I could not reproduce this issue. Please provide more info (number of processes, number of GPUs, GPU and CPU memory size, etc.)
Could you test with smaller blocking_qubits value ? I think blocking_qubits=23 is too large for 24-qubits circuit, i.e. if you use 4 processes blocking_qubits should be less or equal to 22. (If you set 23 for 4 process, Qiskit Aer will abort with message like ERROR: [Experiment 0] cache blocking : blocking_qubits is to large to parallelize with 4 processes)
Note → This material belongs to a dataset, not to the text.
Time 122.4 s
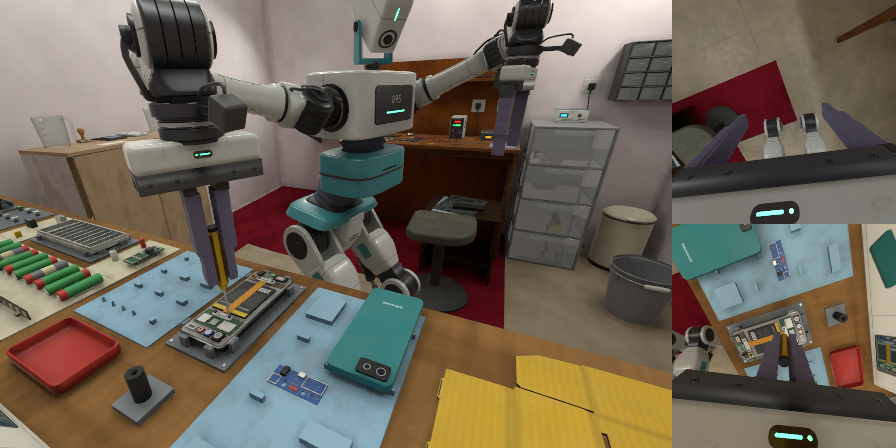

Hi! I'm using g5.xlarge instances on AWS:
- 4 vCPUs (AMD EPYC 7R32)
- NVIDIA A10G Tensor Core (24 GB)
- 16 GB RAM
Just in case there is some error in the way I'm building Qiskit Aer:
I've installed CUDA 11.7 following these instructions and built Qiskit Aer using
python ./setup.py bdist_wheel -- -DAER_MPI=True -DAER_THRUST_BACKEND=CUDA
I've tried lowering the blocking_qubits but it doesn´t seem to make any difference, I get the same segmentation error as in the other comment.
Thanks a lot!!
In case it helps, these are all the steps I follow on a new AWS machine to install Qiskit Aer with GPU support:
NVIDIA toolkit installation
wget https://developer.download.nvidia.com/compute/cuda/repos/ubuntu2004/x86_64/cuda-ubuntu2004.pin sudo mv cuda-ubuntu2004.pin /etc/apt/preferences.d/cuda-repository-pin-600 wget https://developer.download.nvidia.com/compute/cuda/11.7.0/local_installers/cuda-repo-ubuntu2004-11-7-local_11.7.0-515.43.04-1_amd64.deb sudo dpkg -i cuda-repo-ubuntu2004-11-7-local_11.7.0-515.43.04-1_amd64.deb sudo cp /var/cuda-repo-ubuntu2004-11-7-local/cuda-*-keyring.gpg /usr/share/keyrings/ sudo apt-get update sudo apt-get -y install cuda
Qiskit AER compilation
sudo apt -y install build-essential libopenblas-dev git openmpi-bin python3-pip python-is-python3 git clone https://github.com/Qiskit/qiskit-aer cd qiskit-aer export PATH="/home/ubuntu/.local/bin:$PATH" pip install -r requirements-dev.txt source ~/.bashrc export CUDACXX=/usr/local/cuda-11.7/bin/nvcc python ./setup.py bdist_wheel -- -DAER_MPI=True -DAER_THRUST_BACKEND=CUDA pip install -U dist/qiskit_aer*.whl
Here is additional information on the GPU:

Thanks a lot!! Tell me if you need more information :)
I think this issue is same as issue #1583 I could not reproduce this one.
Let me close this issue because of no response in more than two weeks. Please create a new issue when this issue should be fixed in your environment.